Her husband, of course, was busy working. Issuing instructions to the crew he had hired to demolish this old building ready for their new school to rise from the ashes. Galahad being Galahad, he had no end of plans for the place and was still thinking up more on the hoof while his devoted assistant Billy Tubbs jotted them down beside him.
As if Galahad sensed her, he looked up, and as always Vee lost herself in his emotive green eyes for a moment. “And where, pray tell, are our twins?” Because of course she would be cursed with twins. Without thinking, she moved her hand to her distended belly, and she sighed, wondering if the enormous size of it so early in her pregnancy already confirmed that a second set was nestled inside. Her own fault, she supposed, for always wanting a house full of children to love. When she wished that, she forgot to stipulate to fate that she hadn’t intended to have them all at once, but such was life.
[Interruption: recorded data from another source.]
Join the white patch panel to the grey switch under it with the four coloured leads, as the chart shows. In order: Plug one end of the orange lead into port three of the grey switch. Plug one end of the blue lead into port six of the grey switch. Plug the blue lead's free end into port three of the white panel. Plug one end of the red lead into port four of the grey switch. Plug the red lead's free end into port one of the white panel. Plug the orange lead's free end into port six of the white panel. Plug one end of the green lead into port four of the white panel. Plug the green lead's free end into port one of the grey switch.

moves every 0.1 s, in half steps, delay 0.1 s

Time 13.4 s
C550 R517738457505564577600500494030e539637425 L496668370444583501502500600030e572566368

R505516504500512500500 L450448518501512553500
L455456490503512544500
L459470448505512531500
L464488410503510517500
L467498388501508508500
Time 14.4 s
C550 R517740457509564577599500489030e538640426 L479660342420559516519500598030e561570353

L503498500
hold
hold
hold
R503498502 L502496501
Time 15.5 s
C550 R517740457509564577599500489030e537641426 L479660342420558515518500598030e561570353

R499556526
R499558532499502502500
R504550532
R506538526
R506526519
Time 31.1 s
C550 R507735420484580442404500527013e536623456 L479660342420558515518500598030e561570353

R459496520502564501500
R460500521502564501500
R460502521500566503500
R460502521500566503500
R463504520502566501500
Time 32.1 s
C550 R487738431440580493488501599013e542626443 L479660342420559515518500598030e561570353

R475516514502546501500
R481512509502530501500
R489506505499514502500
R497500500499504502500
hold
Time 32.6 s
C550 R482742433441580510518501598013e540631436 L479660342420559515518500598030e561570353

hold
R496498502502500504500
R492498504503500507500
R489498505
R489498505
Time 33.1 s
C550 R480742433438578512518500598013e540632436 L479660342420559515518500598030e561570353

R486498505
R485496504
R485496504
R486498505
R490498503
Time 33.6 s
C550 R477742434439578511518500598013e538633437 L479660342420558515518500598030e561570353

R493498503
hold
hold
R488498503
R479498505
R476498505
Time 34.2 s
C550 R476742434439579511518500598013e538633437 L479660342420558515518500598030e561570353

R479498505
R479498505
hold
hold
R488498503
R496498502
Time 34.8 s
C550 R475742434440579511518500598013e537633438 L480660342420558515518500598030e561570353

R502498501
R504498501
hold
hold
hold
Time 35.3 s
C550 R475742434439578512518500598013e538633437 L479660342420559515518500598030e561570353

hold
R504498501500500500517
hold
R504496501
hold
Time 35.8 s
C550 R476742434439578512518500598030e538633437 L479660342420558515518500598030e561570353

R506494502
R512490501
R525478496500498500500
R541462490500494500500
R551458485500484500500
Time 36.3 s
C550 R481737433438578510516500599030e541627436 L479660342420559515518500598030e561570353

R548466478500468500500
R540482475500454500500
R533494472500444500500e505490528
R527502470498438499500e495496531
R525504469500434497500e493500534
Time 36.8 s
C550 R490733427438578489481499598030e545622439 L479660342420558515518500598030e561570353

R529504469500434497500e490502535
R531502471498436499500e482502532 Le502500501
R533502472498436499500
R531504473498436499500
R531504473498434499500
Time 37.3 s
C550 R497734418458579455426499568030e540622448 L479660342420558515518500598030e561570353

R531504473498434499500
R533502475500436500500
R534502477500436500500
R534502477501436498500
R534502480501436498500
Nobody could plan for every eventuality. Not even Galahad.
“In the carriage. Playing cards with all their cousins and the Claypoles.”
“And you thought that was wise? Leaving impressionable minds with them?”
He shrugged, chuckling, the silky sound of it still giving her wayward body ideas after five years of marriage. “I think you’re over-estimating our darling daughters’ abilities to cause mayhem in a confined space and under-estimating Tommy Claypole’s abilities to outwit them.”
“I wouldn’t trust our two troublesome little girls as far as I could throw them. But then again I wouldn’t trust the Claypoles, either.” Not that she could throw a Claypole nowadays. The pair had grown like beanstalks, and after years of working at The Den and The Round Table, they had ceased being gangly and were now both built like brick walls.
“Are you ready to go?”
Vee took his arm and stared at the exciting horizon ahead rather than back at her past. But she couldn’t resist one last peek at where the Merriwell sisters had come from. One last look at the shabby streets and all the flotsam and jetsam they were once a part of. As a tear pricked her eye, she swiped it away, proud of how far they had come. Of all that they had overcome to get to where they were now.
“I’m ready, Galahad.” She smiled at Minerva and Diana, not only her sisters, but the two women in the world who she most admired. “It’s time to turn this page and say goodbye.”